Things just seem to get in the way of progress, making the way foggy, unclear. When I fall into that rut, it's just easier to walk away, look at it again tomorrow...maybe. THAT is procrastination!
"Resistance," writes Victoria Lyn Schmidt in her Book in a Month, "is the way your subconscious tries to protect you from taking risks."
Is that what I'm doing?
Some years ago there were mounting obstacles on the home front. Obstacles have a way of bogging you down, sapping your strength, overwhelming you, and removing all the wind from your sails, casting you into "the doldrums." You land in a stagnant place, confused, crippled, dead in the water, accomplishing nothing.
Yet, when I visited with a particular person (I could start out grumbling, miserable and unhappy, perhaps angry) but when I walked away from him, my energy level was restored, my spirits were boosted, and those obstacles were gone, transformed into challenges. And who isn't up for good challenges?
When I become distracted I start negative self-talk and nothing gets accomplished, except for me to run myself down because I spent an entire afternoon playing at writing instead of getting down to business.

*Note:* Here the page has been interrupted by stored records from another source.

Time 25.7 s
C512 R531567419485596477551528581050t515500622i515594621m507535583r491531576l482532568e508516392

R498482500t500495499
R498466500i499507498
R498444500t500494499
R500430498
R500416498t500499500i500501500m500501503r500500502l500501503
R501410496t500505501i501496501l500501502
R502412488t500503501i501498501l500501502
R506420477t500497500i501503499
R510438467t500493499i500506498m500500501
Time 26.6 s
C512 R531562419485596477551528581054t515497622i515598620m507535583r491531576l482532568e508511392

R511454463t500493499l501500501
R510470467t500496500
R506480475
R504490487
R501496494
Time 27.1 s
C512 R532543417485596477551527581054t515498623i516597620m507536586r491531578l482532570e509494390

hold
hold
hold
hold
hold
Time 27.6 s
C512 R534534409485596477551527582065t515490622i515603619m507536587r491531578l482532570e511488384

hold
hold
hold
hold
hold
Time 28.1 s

And I didn't get down to business because every time I started to do that I was interrupted by something "important" to someone else. (My first priority always has been family.) When nothing gets accomplished the threads of the story are lost, and discouragement leads to some other less mind-demanding activity with a more imminently achievable completion time.
But what about that desire to write your stories? Your brain children? The work you really need to do in order to feel the confidence and worth of your works from your soul's depths? Is there anything more important than that at the moment you are working and interruption tempts you?